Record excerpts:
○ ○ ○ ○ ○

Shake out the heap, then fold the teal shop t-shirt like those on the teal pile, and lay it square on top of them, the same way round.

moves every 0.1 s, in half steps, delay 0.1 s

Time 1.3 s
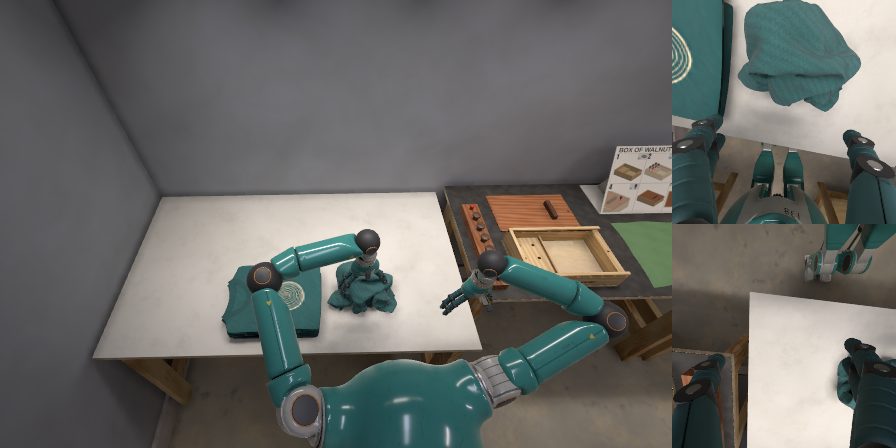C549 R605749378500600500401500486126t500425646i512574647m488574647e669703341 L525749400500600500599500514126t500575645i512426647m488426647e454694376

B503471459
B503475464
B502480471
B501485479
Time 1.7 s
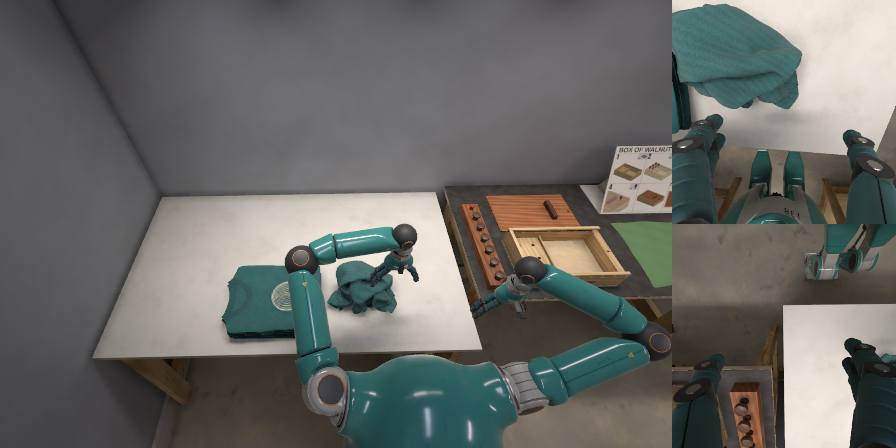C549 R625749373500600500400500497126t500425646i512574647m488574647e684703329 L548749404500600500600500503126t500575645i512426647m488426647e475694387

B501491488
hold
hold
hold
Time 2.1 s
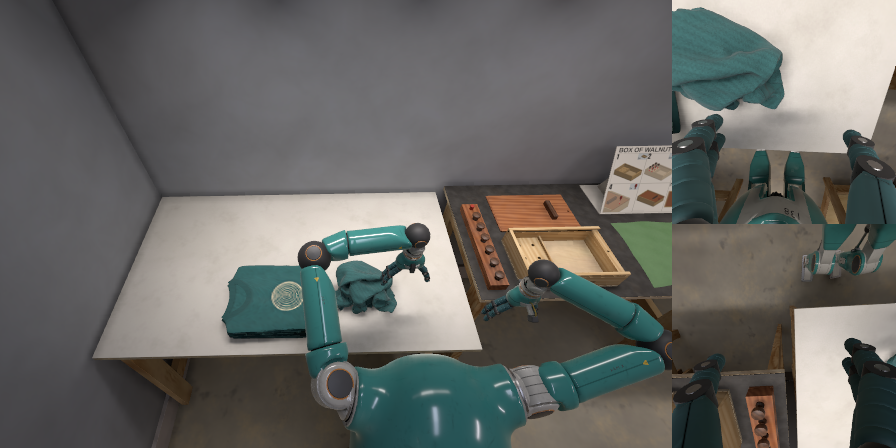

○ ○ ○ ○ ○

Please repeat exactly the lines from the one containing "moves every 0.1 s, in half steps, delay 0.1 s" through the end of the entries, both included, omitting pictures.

moves every 0.1 s, in half steps, delay 0.1 s

Time 1.3 s
C549 R605749378500600500401500486126t500425646i512574647m488574647e669703341 L525749400500600500599500514126t500575645i512426647m488426647e454694376

B503471459
B503475464
B502480471
B501485479
Time 1.7 s
C549 R625749373500600500400500497126t500425646i512574647m488574647e684703329 L548749404500600500600500503126t500575645i512426647m488426647e475694387

B501491488
hold
hold
hold
Time 2.1 s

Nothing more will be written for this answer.